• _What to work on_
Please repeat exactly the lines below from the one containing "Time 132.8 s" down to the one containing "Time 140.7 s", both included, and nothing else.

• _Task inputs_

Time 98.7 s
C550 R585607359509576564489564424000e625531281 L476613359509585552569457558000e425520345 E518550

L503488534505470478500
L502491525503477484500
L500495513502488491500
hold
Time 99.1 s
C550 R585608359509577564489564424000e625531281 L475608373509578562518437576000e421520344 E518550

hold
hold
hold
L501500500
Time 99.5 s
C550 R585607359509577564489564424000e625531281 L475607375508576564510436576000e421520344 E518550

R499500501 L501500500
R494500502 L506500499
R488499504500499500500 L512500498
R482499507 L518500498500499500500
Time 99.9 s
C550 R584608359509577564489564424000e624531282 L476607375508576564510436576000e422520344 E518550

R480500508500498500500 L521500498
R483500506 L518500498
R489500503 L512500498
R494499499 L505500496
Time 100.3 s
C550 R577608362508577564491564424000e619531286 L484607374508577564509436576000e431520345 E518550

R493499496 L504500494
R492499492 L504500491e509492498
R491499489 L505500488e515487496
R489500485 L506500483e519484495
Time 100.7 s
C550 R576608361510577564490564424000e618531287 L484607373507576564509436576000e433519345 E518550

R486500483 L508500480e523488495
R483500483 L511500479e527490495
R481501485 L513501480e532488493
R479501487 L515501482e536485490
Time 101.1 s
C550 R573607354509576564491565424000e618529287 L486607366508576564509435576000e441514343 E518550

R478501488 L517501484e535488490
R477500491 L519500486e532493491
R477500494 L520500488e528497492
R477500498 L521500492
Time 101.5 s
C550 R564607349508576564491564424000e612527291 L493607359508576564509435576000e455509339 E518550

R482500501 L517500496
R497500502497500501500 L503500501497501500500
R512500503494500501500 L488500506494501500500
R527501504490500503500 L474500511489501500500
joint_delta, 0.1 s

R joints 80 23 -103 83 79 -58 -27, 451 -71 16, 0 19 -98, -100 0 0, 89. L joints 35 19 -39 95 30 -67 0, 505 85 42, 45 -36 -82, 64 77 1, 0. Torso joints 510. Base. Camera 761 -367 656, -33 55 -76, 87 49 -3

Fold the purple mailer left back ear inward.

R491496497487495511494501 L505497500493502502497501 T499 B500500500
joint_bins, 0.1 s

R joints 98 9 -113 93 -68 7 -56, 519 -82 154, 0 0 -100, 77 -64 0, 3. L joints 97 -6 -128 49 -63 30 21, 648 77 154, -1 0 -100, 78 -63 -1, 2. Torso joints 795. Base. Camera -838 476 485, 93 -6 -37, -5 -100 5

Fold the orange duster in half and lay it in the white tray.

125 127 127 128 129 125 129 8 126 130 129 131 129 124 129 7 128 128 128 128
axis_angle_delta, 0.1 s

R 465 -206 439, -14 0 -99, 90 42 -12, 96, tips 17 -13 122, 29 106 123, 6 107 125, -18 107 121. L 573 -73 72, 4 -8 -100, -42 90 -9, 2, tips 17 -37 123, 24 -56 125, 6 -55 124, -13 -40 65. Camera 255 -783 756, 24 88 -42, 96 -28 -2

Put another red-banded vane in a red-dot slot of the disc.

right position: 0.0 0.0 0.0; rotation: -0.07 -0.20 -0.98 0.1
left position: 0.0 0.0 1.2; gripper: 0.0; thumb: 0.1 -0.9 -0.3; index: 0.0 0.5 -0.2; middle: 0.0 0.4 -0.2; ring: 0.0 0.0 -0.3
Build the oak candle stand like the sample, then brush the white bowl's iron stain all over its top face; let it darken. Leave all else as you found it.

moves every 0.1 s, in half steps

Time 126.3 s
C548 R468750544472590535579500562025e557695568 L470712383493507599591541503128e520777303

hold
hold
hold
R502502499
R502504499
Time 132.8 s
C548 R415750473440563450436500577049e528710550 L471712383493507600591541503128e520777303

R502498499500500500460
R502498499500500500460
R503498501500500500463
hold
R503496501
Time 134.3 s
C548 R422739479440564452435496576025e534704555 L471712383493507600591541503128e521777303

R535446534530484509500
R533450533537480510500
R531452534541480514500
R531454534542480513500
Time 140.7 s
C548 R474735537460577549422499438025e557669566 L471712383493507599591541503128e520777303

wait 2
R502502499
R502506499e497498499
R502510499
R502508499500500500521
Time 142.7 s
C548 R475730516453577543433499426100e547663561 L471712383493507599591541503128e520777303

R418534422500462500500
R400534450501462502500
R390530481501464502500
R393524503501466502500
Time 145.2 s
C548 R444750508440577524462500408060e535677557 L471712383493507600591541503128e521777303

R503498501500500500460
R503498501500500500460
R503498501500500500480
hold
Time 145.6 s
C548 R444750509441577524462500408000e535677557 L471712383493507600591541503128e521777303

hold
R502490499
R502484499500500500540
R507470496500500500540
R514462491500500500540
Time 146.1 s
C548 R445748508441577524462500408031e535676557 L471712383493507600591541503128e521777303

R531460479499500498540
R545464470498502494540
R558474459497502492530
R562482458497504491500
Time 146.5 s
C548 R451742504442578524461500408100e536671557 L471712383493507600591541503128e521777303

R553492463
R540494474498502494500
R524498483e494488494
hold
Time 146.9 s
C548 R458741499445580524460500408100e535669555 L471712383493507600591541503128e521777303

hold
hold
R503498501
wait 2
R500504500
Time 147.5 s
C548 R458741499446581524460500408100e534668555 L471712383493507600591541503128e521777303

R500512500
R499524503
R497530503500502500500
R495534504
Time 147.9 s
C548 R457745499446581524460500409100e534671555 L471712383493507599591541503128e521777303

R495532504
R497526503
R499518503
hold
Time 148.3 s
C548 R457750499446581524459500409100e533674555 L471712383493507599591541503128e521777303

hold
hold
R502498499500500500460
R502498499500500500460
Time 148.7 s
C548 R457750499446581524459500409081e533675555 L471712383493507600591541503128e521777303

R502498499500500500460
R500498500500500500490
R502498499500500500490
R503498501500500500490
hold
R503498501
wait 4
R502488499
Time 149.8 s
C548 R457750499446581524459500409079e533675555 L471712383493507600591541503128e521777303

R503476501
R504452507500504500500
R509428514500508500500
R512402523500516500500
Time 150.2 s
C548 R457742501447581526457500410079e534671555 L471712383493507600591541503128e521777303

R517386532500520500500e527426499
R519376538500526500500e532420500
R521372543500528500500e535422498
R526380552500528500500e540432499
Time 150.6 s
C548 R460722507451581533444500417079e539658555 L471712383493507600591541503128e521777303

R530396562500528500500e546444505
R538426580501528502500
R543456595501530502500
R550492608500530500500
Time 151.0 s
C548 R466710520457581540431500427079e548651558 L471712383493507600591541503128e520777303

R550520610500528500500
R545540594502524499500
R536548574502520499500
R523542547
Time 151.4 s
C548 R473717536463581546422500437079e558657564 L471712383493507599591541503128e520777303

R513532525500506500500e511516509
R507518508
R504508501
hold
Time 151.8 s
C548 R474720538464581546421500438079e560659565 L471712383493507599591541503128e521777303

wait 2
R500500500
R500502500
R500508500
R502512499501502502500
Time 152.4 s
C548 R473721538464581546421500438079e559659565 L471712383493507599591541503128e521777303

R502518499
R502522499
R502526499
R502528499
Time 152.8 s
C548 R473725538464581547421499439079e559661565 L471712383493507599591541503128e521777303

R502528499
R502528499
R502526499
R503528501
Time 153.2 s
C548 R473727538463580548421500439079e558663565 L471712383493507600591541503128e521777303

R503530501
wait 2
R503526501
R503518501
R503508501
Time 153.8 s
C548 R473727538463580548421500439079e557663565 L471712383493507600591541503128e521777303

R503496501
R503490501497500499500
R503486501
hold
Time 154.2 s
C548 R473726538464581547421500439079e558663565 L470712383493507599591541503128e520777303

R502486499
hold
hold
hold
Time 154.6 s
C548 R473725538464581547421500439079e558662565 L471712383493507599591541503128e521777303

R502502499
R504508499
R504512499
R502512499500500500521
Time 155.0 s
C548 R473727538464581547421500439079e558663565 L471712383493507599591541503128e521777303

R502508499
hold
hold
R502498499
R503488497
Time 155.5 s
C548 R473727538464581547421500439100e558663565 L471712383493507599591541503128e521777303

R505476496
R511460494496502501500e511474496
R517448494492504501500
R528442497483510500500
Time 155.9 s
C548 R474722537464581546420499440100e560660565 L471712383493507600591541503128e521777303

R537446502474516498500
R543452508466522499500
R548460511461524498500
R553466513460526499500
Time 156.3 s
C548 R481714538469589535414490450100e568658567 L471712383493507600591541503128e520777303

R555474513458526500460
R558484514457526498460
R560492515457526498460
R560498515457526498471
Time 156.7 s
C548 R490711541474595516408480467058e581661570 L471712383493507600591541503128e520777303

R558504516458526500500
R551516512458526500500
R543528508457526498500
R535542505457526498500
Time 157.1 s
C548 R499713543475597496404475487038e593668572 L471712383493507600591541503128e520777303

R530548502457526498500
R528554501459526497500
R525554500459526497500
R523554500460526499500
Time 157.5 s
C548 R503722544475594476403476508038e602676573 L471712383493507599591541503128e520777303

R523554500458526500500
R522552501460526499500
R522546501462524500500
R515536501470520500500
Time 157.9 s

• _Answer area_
Time 132.8 s
C548 R415750473440563450436500577049e528710550 L471712383493507600591541503128e520777303

R502498499500500500460
R502498499500500500460
R503498501500500500463
hold
R503496501
Time 134.3 s
C548 R422739479440564452435496576025e534704555 L471712383493507600591541503128e521777303

R535446534530484509500
R533450533537480510500
R531452534541480514500
R531454534542480513500
Time 140.7 s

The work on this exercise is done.